To meet these requirements, the CV system needs to be able to perform the following operations:

  1. Detect a human being in an image frame.

  2. Find the position of a human being in world space from their position in image space.

  3. Communicate with a ground station and autopilot chip.

  4. Capture video, transmit to our ground station and to our onboard CV computer.

  5. Provide an application to allow the ground crew to view a video feed and read questions from the QR scan.

Therefore, the alternate solutions involve alternate methods of implementing each of these operations.

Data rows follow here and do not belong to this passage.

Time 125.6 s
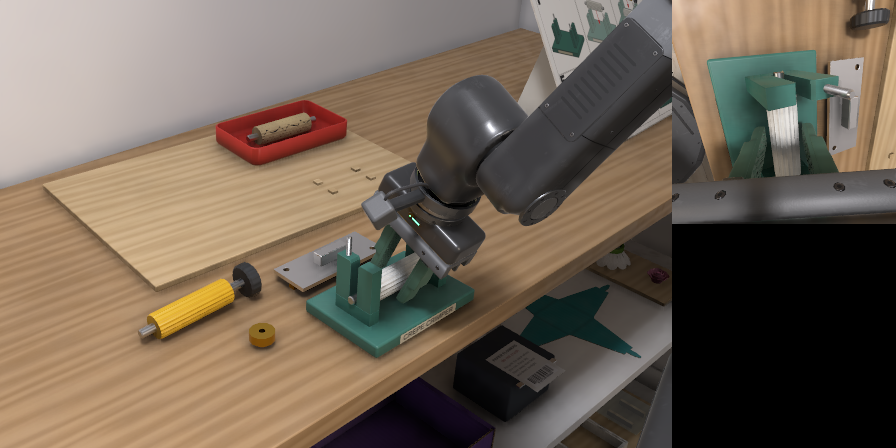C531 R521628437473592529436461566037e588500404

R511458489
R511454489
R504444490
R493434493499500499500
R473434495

As multiple operations are part of one task, our first decision is how to structure and combine operations. We can do this by either breaking the code into modules which encompass an operation that are then combined for a task, or combining all operations into one function which encompasses a task. We chose to break our code into modules as some operations, such as communication, are reused across tasks. Further, decoupling pieces of our software allows for better maintainability as failures can be isolated, faster development as work can be done in parallel, and faster expansion as new operations can be added without changing other modules. We had the choice to run these modules either on one process or multiple, and we chose to multi-thread our software as it improves performance by allowing different processors to handle different operations while using the resources we have available.

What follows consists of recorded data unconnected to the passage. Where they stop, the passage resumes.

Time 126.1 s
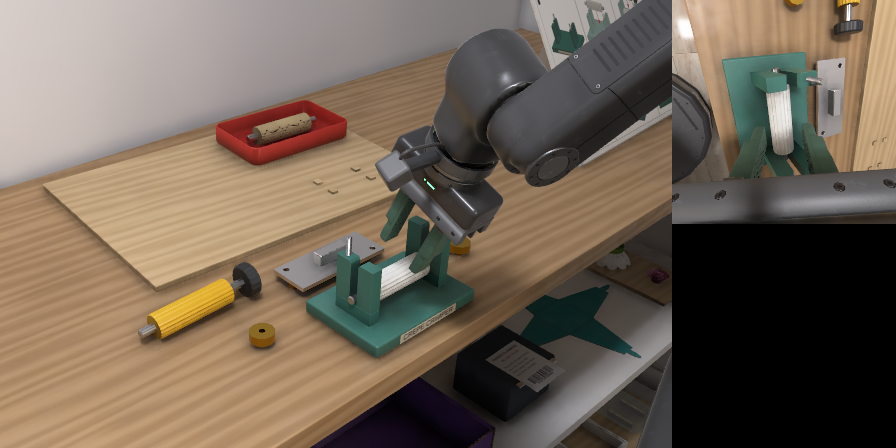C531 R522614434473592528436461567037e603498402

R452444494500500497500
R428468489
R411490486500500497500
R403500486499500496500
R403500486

We will now consider alternate solutions for the implementation of each operation.

For operation #1, this task has to be automated using an object detection technique. As we can easily collect training data on human bodies, a neural-network approach was suitable as a classical method such as Viola-Jones would require manual identification of specific features of a human for training. There are a number of netural-network object detection methods, such as R-CNN, RetinaNet, YOLO, and many more. As of when we made our selection, YOLOv5 performed the best in benchmarks for object detection. Further, there are easily available versions of YOLOv5 that are open-source, allowing us to save the time to implement it manually.

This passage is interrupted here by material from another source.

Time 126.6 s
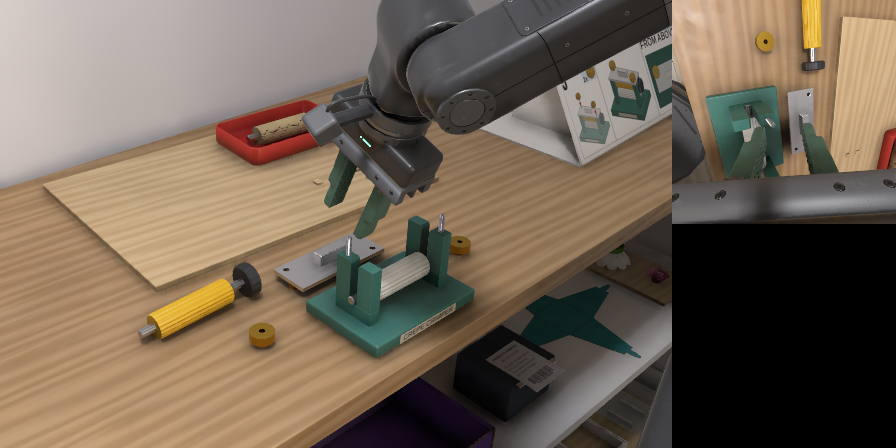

For operation #2, we can broadly use visual methods, which uses a perspective transform built from image and aircraft pose data alone, or non-visual methods, which uses a different form of sensor to identify the position of the target or gather additional information to compute a perspective transform. Non-visaul methods could include using simple rangefinding with radar or LIDAR, or a more complex point cloud built from LIDAR. Non-visual methods would more directly allow us to determine position as we are directly collecting distance data, whereas with non-visual methods we determine distance from camera intrinsics and physical models of light. We chose to use a visual method as we only need to be able to identify the target’s position roughly for visual tracking. Therefore the additional accuracy of a non-visual method would not be worth the additional cost and engineering required in acquiring and using additional sensors.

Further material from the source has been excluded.